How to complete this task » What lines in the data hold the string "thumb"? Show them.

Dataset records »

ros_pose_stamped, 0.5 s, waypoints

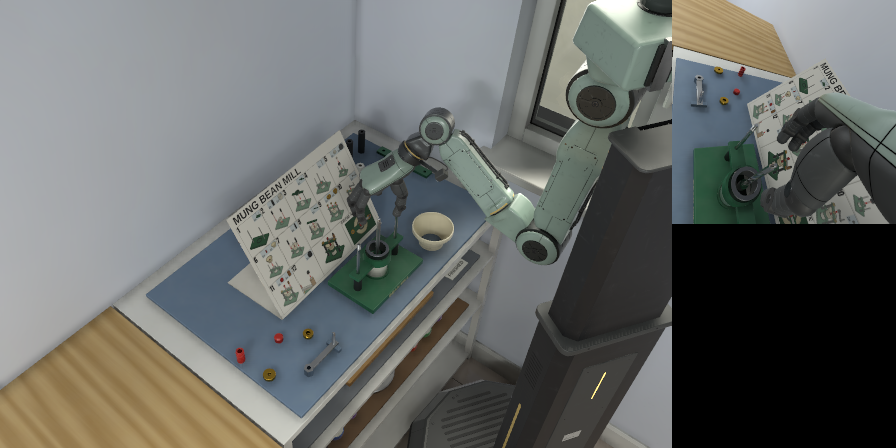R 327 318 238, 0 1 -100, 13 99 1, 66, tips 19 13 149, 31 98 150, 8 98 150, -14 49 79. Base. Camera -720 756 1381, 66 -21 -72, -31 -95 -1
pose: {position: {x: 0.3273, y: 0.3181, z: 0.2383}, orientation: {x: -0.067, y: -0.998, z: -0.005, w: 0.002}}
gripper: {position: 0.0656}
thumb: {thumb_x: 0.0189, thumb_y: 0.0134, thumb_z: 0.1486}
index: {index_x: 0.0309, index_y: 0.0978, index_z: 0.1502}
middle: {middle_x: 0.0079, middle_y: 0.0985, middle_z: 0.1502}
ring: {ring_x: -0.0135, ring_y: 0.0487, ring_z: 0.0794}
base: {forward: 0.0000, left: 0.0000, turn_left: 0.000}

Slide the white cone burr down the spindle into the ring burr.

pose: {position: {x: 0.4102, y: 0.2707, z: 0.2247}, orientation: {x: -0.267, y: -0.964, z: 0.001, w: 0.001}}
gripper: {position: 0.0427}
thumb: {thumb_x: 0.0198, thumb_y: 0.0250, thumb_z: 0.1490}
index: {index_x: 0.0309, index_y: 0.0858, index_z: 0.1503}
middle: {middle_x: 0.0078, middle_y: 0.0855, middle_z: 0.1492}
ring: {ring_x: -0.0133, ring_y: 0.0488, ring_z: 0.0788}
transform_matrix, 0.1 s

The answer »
thumb: {thumb_x: 0.0189, thumb_y: 0.0134, thumb_z: 0.1486}
thumb: {thumb_x: 0.0198, thumb_y: 0.0250, thumb_z: 0.1490}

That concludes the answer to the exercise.